Seperkian detik hening, Ten kira Taeyong sudah lelap. Jadi atensinya dia rubah untuk menggulir sosial medianya yang sudah berapa hari ini tidak dia aktifkan.
"Kalo berhenti, sama aja ngebiarin kriminal jalan bebas di kota." Lantas Taeyong menyahut, sambil memutar tubuh untuk menghadap punggung sofa, dia mendesis "lagian, gue udah janji mau bantu Hera nemuin dimana jasadnya." Kali ini gumamannya lebih kecil, memastikan kalau Ten tidak bisa mendengarnya.
Abai, Ten memilih mendengus kemudian mulai memasukan email kedalam ponselnya, bola mata bergulir dengan kerutan kening yang perlahan semakin kentara, Ten sontak menegakkan tubuh begitu papan salinannya kosong, data-data yang dia simpan dalam emailnya juga sudah tidak lagi ada.

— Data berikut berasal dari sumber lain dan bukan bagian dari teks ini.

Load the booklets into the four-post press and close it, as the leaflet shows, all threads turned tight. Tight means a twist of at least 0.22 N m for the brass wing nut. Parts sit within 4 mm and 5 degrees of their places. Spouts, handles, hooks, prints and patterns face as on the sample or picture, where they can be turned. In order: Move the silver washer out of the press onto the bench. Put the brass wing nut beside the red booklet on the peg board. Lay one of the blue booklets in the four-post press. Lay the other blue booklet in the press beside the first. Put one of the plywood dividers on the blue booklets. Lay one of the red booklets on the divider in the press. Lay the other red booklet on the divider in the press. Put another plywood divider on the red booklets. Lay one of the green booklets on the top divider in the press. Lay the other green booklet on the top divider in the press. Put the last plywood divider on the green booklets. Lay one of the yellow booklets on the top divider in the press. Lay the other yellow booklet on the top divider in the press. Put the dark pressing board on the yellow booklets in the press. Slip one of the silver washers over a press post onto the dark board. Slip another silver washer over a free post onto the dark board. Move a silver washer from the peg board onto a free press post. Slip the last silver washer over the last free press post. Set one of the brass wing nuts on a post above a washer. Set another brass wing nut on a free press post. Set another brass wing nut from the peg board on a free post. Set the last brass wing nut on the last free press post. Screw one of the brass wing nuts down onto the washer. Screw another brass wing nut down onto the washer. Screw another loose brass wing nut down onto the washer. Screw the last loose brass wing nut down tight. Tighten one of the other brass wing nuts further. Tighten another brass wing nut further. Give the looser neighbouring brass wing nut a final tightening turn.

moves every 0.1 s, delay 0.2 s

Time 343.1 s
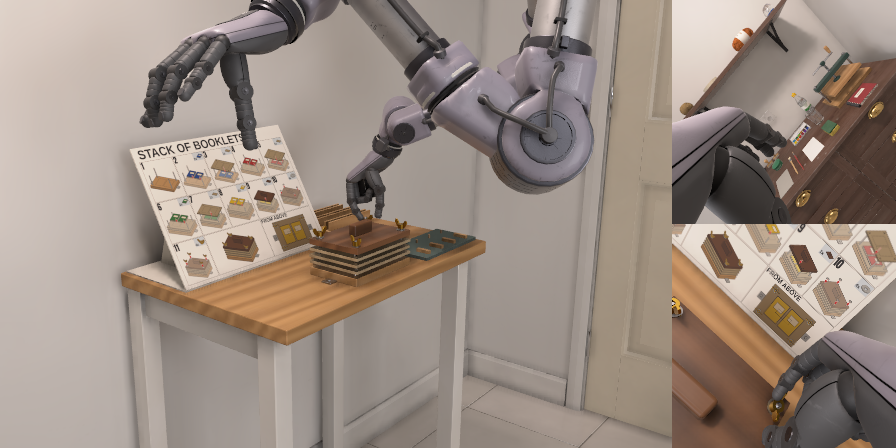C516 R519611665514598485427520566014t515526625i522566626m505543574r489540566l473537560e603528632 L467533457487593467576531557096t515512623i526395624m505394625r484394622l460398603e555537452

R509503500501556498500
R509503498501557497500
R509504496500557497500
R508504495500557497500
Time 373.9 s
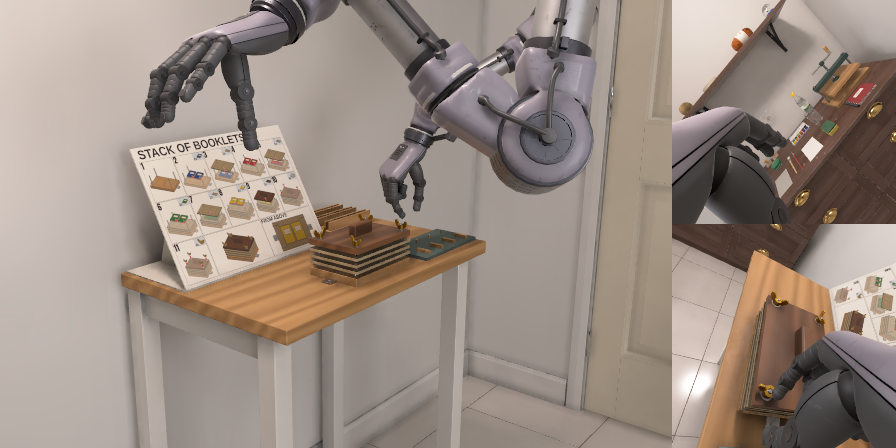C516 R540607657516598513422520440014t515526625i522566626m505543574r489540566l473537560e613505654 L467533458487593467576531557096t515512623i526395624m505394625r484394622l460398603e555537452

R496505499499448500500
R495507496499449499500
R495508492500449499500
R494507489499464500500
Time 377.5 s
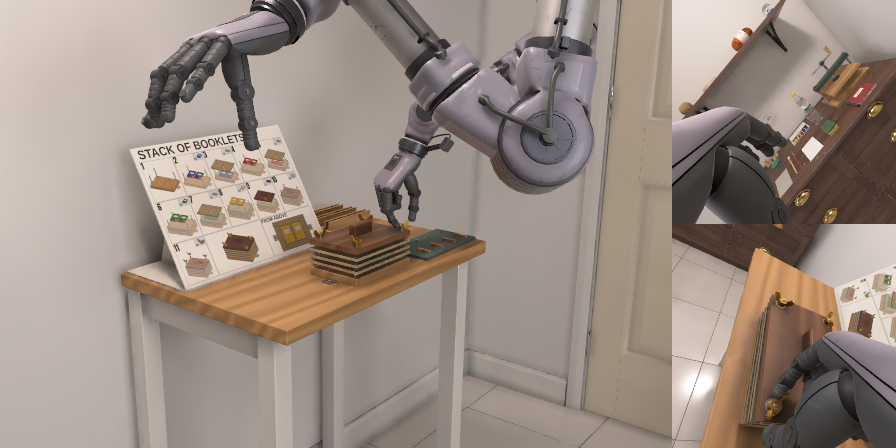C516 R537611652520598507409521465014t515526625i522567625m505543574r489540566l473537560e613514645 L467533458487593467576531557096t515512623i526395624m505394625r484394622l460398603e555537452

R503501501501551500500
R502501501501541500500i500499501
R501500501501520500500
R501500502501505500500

Padahal Ten ingat dengan jelas semua berita dan biografi tentang Jung Naya dia simpan dengan rapih.
"Tae, lo ke kos gue?" Ragu, Ten melirik pada Taeyong yang mengendikan bahu.
"Semua data tentang Jung Naya, ilang dari penyimpan gue."Taeyong tersentak, ikut bangkit hanya untuk mendapati Ten yang masih kelabakan mengutak atik ponselnya.
Membuka berbagai website untuk dia ketikan pencarian serupa seperti yang di lakukan di komputernya. Tapi tidak ada, berita tentang Jung Naya semasa sekolah, foto-foto lawas Jung Naya, lenyap.
Saat ini ponselnya justru menampilkan hal lain.
Jung Naraya, pemilik perusahaan elektronik terbesar di ----
"Siapa yang ngeblokir pencarian gue?"
___________________
Gelas kopinya mendingin seiring dengan hela nafasnya yang saat ini terdengar lirih, dalam hati gusar, tangannya juga gemetar waktu dia sibuk mengusapi wajahnya.
"Lo bawa yang gua minta?"
Dia melirik melalui ekor mata, melihat laki-laki dengan pakaian formal menghampirinya yang masih gundah.
Seperkian detik mempertimbangkan keruh yang mengerubungi isi kepala, dia akhirnya menyodorkan flashdisk pada pria asing ini."Bagus, biaya rumah sakit nyokap lo akan di urus, tinggal pastiin mereka diem nggak bertindak lebih jauh lagi."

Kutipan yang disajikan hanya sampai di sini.